For an update of a release 3.x to 4.0 version I suggest the following: take this opportunity to re-engineer your website :-) Many things have change in the R4 release, it will be the best to do a fresh start and copy your existing templates, stylesheets etc. bit by bit to the new system.
The R4 has a system for including custom design elements, so that further updates will be much easier. See (?Naming Rules for custom Elements?).
And R4 contains a powerful component system with which you can store common used HTML parts in a central place and re-use them in templates. That will make your templates much easier to read. So, while re-engineering your site with the R4 release, take advantage of that and put as much code in components as possible
Recommended steps:
Follow all the instructions from the (?Installing the system?) topic. Make sure you installed the new openwebcms35.jar.
Create a new database based on the openwebcms.nsf database from the R4 package.
Open the translator.nsf, hit 'inject to target database' and choose your new OpenWebCMS? database. That injects language data into the database.

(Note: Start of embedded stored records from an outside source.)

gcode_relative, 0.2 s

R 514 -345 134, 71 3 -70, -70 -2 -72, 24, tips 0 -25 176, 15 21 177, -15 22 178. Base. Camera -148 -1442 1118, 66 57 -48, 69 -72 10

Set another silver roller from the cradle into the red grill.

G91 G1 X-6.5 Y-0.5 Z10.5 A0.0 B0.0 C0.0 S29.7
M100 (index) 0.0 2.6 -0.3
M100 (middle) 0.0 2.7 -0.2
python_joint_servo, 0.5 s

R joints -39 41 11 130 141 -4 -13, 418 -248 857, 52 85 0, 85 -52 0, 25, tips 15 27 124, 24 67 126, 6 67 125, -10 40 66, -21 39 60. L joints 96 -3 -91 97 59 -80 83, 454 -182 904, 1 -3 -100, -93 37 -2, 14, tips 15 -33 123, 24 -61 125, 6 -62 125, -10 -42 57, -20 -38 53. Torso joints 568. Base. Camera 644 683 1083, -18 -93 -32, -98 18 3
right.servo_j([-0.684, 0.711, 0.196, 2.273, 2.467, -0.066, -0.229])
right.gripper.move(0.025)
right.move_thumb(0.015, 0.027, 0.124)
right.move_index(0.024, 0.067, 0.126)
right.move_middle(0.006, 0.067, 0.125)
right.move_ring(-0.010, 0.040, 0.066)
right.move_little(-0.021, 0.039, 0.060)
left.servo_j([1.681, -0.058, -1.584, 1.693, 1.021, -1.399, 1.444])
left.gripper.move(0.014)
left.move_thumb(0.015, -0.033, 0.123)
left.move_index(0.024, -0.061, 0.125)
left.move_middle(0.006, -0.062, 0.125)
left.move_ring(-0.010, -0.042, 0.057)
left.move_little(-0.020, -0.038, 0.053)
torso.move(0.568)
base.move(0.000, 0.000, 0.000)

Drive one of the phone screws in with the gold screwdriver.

Copy basic settings from your old to the new database.
Copy Resources (files, javascript) from the old to the new db.
Copy areas and stylesheets from the old to the new database.
Copy templates from the old to the new database. Then check your templates for common used code and move that to components. Be happy that you can re-use central stored code in multple templates.
Copy content types from the old to the new database. Edit and re-save every type.
Copy searchresult templates, edit and re-save them.
When copying content documents they will get a new internet key - thats bad during this migration.. open the agent 'onPaste' and comment out the 'doc.save' call.
Copy some of the most important content documents (homepage and some others), restart http task and see if the site works.
If the site basically works, copy the remaining content documents.
If everything copied fine, re-activate the 'doc.save' in the agent 'onPaste'.
If you made custom modifications to OpenWebCMS? design elements, re-engineer them bit by bit using the new Naming Rules for custom Elements.